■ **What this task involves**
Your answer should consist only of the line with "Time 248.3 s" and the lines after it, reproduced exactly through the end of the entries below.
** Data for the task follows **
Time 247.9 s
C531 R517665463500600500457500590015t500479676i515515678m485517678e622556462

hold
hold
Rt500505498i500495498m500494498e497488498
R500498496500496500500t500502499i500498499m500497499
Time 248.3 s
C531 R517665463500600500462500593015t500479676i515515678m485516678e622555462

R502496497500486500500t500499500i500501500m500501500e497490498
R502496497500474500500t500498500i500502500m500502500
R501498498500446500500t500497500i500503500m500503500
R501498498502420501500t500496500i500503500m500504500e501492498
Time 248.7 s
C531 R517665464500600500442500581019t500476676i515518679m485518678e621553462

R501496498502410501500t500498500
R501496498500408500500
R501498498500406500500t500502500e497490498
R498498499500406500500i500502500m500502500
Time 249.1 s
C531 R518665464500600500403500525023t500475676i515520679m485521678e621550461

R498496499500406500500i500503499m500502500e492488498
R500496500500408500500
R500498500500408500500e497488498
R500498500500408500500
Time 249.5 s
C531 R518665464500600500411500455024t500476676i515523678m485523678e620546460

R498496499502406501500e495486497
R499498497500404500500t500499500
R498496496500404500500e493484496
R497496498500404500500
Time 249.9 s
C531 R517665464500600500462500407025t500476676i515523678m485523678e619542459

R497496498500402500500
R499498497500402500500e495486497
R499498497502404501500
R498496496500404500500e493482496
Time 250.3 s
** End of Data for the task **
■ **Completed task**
Time 248.3 s
C531 R517665463500600500462500593015t500479676i515515678m485516678e622555462

R502496497500486500500t500499500i500501500m500501500e497490498
R502496497500474500500t500498500i500502500m500502500
R501498498500446500500t500497500i500503500m500503500
R501498498502420501500t500496500i500503500m500504500e501492498
Time 248.7 s
C531 R517665464500600500442500581019t500476676i515518679m485518678e621553462

R501496498502410501500t500498500
R501496498500408500500
R501498498500406500500t500502500e497490498
R498498499500406500500i500502500m500502500
Time 249.1 s
C531 R518665464500600500403500525023t500475676i515520679m485521678e621550461

R498496499500406500500i500503499m500502500e492488498
R500496500500408500500
R500498500500408500500e497488498
R500498500500408500500
Time 249.5 s
C531 R518665464500600500411500455024t500476676i515523678m485523678e620546460

R498496499502406501500e495486497
R499498497500404500500t500499500
R498496496500404500500e493484496
R497496498500404500500
Time 249.9 s
C531 R517665464500600500462500407025t500476676i515523678m485523678e619542459

R497496498500402500500
R499498497500402500500e495486497
R499498497502404501500
R498496496500404500500e493482496
Time 250.3 s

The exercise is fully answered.